Well, there’s Rick Foucheaux in a chair playing a dead guy again. And look — Sarah Marshall is acting crazy as only she can. And come to think of it, this is another Sarah Ruhl play that concerns itself with the afterlife. Is there anything original happening here?

Yep. Pretty much everything, actually. Dead Man’s Cell Phone, the world-premiere Ruhl now onstage at Woolly Mammoth, tests your patience a bit in the early going, but ultimately rewards you with a funny and surreal evening of theatre. If the opening scenes sometimes feel like a Saturday Night Live sketch gone on way too long, the second act, especially, shows us that Ruhl — and everyone else in director Rebecca Bayla Taichman’s unhinged production — knows exactly what she’s doing.

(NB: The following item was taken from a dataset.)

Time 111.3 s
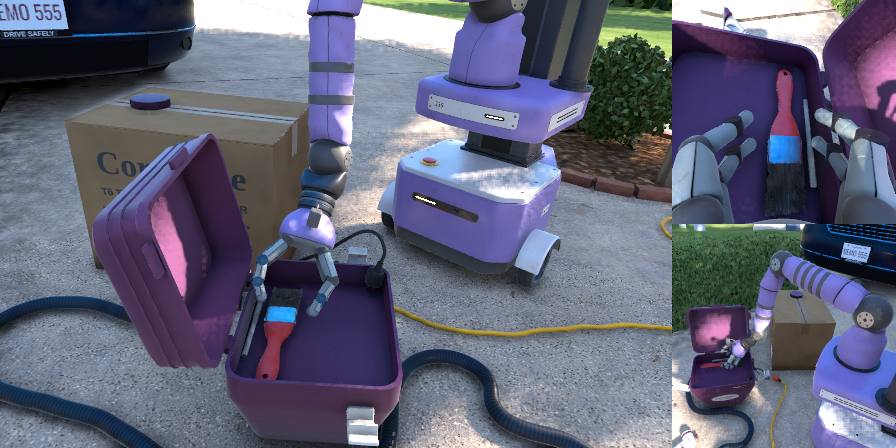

Synopsis? There’s this guy, see. And he, uh, dies. But his phone just won’t stop ringing! Jean, the woman at the café table next to him, clearly doesn’t have all that much going on in her own life, so no sooner does she answer the phone just to stop its infernal keening than she’s found a purpose. She attends his funeral and meets his family, embellishing all the while the posthumous role she’s invented for herself in the expired fellow’s life. Does hilarity ensure? Most assuredly. But this is closer to a Wes Anderson or a Hal Hartley movie than to the Weekend of Bernie’s slapstick it probably sounds like.